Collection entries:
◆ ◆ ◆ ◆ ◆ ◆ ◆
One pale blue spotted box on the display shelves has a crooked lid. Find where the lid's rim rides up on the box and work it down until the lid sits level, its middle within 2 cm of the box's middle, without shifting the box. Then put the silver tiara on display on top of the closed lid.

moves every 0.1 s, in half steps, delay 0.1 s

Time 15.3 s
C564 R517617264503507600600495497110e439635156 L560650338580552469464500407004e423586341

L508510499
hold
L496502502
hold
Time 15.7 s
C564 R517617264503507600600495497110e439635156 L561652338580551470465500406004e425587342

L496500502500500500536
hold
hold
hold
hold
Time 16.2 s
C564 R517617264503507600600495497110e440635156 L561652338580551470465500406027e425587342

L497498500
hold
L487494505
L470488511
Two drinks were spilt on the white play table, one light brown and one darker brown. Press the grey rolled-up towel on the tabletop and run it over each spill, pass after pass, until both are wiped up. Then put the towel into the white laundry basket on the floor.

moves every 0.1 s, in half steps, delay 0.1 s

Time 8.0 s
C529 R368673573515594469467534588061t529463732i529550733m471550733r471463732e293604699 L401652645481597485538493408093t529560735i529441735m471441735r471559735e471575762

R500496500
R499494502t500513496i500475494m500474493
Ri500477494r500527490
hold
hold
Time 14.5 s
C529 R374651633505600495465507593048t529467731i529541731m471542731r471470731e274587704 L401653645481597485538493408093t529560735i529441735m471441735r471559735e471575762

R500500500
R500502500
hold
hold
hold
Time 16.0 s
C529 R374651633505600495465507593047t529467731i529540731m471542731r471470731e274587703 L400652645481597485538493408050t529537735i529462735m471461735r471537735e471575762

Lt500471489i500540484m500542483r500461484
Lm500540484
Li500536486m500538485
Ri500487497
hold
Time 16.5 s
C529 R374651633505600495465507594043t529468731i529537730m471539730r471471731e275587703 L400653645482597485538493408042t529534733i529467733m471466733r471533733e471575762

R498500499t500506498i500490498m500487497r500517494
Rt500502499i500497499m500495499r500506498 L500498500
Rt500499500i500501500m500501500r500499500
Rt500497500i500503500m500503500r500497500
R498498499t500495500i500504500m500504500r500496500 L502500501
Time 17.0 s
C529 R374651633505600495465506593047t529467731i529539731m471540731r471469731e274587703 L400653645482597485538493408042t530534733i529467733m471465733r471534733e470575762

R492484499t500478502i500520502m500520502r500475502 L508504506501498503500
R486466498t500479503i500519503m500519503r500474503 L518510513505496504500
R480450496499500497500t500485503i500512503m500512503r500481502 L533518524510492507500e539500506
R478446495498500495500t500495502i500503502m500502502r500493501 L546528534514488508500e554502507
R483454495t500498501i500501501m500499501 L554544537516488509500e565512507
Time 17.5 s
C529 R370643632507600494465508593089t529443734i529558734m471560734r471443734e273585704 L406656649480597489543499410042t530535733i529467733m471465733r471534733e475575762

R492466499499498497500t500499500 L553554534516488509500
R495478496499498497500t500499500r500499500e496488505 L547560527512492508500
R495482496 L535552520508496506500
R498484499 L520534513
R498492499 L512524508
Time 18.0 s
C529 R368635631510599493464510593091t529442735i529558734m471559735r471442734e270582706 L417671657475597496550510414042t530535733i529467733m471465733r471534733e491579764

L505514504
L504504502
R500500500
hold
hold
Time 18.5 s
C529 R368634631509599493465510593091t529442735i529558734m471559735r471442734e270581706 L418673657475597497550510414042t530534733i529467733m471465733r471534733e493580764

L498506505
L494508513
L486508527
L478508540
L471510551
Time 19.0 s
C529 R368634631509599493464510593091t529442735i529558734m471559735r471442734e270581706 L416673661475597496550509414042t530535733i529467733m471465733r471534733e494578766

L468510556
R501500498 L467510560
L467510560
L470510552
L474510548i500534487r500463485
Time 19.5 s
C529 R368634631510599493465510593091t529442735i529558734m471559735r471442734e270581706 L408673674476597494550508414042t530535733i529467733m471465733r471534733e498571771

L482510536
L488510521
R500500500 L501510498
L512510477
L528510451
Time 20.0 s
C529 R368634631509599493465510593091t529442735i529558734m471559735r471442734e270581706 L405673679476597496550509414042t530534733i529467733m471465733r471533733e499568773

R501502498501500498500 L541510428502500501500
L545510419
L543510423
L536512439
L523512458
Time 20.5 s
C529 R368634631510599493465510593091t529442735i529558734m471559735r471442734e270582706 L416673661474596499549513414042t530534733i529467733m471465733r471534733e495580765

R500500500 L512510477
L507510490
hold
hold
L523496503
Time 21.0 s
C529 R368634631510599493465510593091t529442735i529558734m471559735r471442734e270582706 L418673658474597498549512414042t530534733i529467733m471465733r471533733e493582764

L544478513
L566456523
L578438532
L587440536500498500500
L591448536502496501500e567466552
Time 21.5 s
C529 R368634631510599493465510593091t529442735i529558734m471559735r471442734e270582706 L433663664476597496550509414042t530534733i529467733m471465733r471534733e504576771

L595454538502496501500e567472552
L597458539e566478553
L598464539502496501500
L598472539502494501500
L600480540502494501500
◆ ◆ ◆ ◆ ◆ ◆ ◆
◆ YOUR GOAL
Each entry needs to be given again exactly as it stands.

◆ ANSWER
One pale blue spotted box on the display shelves has a crooked lid. Find where the lid's rim rides up on the box and work it down until the lid sits level, its middle within 2 cm of the box's middle, without shifting the box. Then put the silver tiara on display on top of the closed lid.

moves every 0.1 s, in half steps, delay 0.1 s

Time 15.3 s
C564 R517617264503507600600495497110e439635156 L560650338580552469464500407004e423586341

L508510499
hold
L496502502
hold
Time 15.7 s
C564 R517617264503507600600495497110e439635156 L561652338580551470465500406004e425587342

L496500502500500500536
hold
hold
hold
hold
Time 16.2 s
C564 R517617264503507600600495497110e440635156 L561652338580551470465500406027e425587342

L497498500
hold
L487494505
L470488511
Two drinks were spilt on the white play table, one light brown and one darker brown. Press the grey rolled-up towel on the tabletop and run it over each spill, pass after pass, until both are wiped up. Then put the towel into the white laundry basket on the floor.

moves every 0.1 s, in half steps, delay 0.1 s

Time 8.0 s
C529 R368673573515594469467534588061t529463732i529550733m471550733r471463732e293604699 L401652645481597485538493408093t529560735i529441735m471441735r471559735e471575762

R500496500
R499494502t500513496i500475494m500474493
Ri500477494r500527490
hold
hold
Time 14.5 s
C529 R374651633505600495465507593048t529467731i529541731m471542731r471470731e274587704 L401653645481597485538493408093t529560735i529441735m471441735r471559735e471575762

R500500500
R500502500
hold
hold
hold
Time 16.0 s
C529 R374651633505600495465507593047t529467731i529540731m471542731r471470731e274587703 L400652645481597485538493408050t529537735i529462735m471461735r471537735e471575762

Lt500471489i500540484m500542483r500461484
Lm500540484
Li500536486m500538485
Ri500487497
hold
Time 16.5 s
C529 R374651633505600495465507594043t529468731i529537730m471539730r471471731e275587703 L400653645482597485538493408042t529534733i529467733m471466733r471533733e471575762

R498500499t500506498i500490498m500487497r500517494
Rt500502499i500497499m500495499r500506498 L500498500
Rt500499500i500501500m500501500r500499500
Rt500497500i500503500m500503500r500497500
R498498499t500495500i500504500m500504500r500496500 L502500501
Time 17.0 s
C529 R374651633505600495465506593047t529467731i529539731m471540731r471469731e274587703 L400653645482597485538493408042t530534733i529467733m471465733r471534733e470575762

R492484499t500478502i500520502m500520502r500475502 L508504506501498503500
R486466498t500479503i500519503m500519503r500474503 L518510513505496504500
R480450496499500497500t500485503i500512503m500512503r500481502 L533518524510492507500e539500506
R478446495498500495500t500495502i500503502m500502502r500493501 L546528534514488508500e554502507
R483454495t500498501i500501501m500499501 L554544537516488509500e565512507
Time 17.5 s
C529 R370643632507600494465508593089t529443734i529558734m471560734r471443734e273585704 L406656649480597489543499410042t530535733i529467733m471465733r471534733e475575762

R492466499499498497500t500499500 L553554534516488509500
R495478496499498497500t500499500r500499500e496488505 L547560527512492508500
R495482496 L535552520508496506500
R498484499 L520534513
R498492499 L512524508
Time 18.0 s
C529 R368635631510599493464510593091t529442735i529558734m471559735r471442734e270582706 L417671657475597496550510414042t530535733i529467733m471465733r471534733e491579764

L505514504
L504504502
R500500500
hold
hold
Time 18.5 s
C529 R368634631509599493465510593091t529442735i529558734m471559735r471442734e270581706 L418673657475597497550510414042t530534733i529467733m471465733r471534733e493580764

L498506505
L494508513
L486508527
L478508540
L471510551
Time 19.0 s
C529 R368634631509599493464510593091t529442735i529558734m471559735r471442734e270581706 L416673661475597496550509414042t530535733i529467733m471465733r471534733e494578766

L468510556
R501500498 L467510560
L467510560
L470510552
L474510548i500534487r500463485
Time 19.5 s
C529 R368634631510599493465510593091t529442735i529558734m471559735r471442734e270581706 L408673674476597494550508414042t530535733i529467733m471465733r471534733e498571771

L482510536
L488510521
R500500500 L501510498
L512510477
L528510451
Time 20.0 s
C529 R368634631509599493465510593091t529442735i529558734m471559735r471442734e270581706 L405673679476597496550509414042t530534733i529467733m471465733r471533733e499568773

R501502498501500498500 L541510428502500501500
L545510419
L543510423
L536512439
L523512458
Time 20.5 s
C529 R368634631510599493465510593091t529442735i529558734m471559735r471442734e270582706 L416673661474596499549513414042t530534733i529467733m471465733r471534733e495580765

R500500500 L512510477
L507510490
hold
hold
L523496503
Time 21.0 s
C529 R368634631510599493465510593091t529442735i529558734m471559735r471442734e270582706 L418673658474597498549512414042t530534733i529467733m471465733r471533733e493582764

L544478513
L566456523
L578438532
L587440536500498500500
L591448536502496501500e567466552
Time 21.5 s
C529 R368634631510599493465510593091t529442735i529558734m471559735r471442734e270582706 L433663664476597496550509414042t530534733i529467733m471465733r471534733e504576771

L595454538502496501500e567472552
L597458539e566478553
L598464539502496501500
L598472539502494501500
L600480540502494501500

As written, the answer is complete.